Immune Optimization Approach for Dynamic Constrained Multi-Objective Multimodal Optimization Problems

Zhuhong Zhang; Min Liao; Lei Wang

doi:10.4236/ajor.2012.22022

American Journal of Operations Research > Vol.2 No.2, June 2012

Immune Optimization Approach for Dynamic Constrained Multi-Objective Multimodal Optimization Problems

Zhuhong Zhang, Min Liao, Lei Wang
Institute of System Science & Information Technology, College of Science, Guizhou University, Guiyang, China.
DOI: 10.4236/ajor.2012.22022 PDF HTML 5,354 Downloads 8,981 Views Citations

Abstract

This work investigates one immune optimization approach for dynamic constrained multi-objective multimodal optimization in terms of biological immune inspirations and the concept of constraint dominance. Such approach includes mainly three functional modules, environmental detection, population initialization and immune evolution.

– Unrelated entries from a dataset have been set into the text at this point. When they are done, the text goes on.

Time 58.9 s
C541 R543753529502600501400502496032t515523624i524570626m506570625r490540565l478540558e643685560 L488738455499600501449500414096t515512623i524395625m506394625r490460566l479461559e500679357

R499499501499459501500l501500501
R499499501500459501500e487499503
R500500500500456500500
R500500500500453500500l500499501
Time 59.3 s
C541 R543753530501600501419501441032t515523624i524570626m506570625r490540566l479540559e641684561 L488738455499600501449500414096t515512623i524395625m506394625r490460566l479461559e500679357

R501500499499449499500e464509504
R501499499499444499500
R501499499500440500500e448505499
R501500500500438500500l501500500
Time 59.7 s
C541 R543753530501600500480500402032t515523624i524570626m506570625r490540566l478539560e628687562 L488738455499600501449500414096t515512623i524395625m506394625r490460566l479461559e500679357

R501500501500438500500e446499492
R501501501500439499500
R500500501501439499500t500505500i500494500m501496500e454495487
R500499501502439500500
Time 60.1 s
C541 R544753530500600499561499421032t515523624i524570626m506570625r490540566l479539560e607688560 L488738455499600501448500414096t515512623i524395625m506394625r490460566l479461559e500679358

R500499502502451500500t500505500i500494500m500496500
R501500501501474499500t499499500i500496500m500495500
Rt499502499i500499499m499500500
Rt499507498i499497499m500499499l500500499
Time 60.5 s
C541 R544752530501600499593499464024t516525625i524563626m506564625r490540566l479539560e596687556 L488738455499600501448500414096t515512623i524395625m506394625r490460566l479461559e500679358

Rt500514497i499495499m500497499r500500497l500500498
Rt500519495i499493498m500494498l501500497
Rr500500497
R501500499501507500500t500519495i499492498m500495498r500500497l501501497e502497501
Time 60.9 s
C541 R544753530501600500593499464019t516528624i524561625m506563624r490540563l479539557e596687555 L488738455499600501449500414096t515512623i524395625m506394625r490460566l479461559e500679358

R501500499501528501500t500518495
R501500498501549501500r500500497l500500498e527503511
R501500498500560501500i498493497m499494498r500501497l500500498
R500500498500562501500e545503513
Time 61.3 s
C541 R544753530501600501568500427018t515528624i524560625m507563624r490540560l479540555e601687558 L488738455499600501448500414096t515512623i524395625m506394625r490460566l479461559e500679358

The first, inspired by the function of immune surveillance, is designed to detect the change of such kind of problem and to decide the type of a new environment; the second generates an initial population for the current environment, relying upon the result of detection; the last evolves two sub-populations along multiple directions and searches those excellent and diverse candidates. Experimental results show that the proposed approach can adaptively track the environmental change and effectively find the global Pareto-optimal front in each environment.

Keywords

Dynamic Constrained Multi-Objective Optimization; Multimodality; Artificial Immune Systems; Immune Optimization; Environmental Detection

Share and Cite:

Z. Zhang, M. Liao and L. Wang, "Immune Optimization Approach for Dynamic Constrained Multi-Objective Multimodal Optimization Problems," American Journal of Operations Research, Vol. 2 No. 2, 2012, pp. 193-202. doi: 10.4236/ajor.2012.22022.

Conflicts of Interest

The authors declare no conflicts of interest.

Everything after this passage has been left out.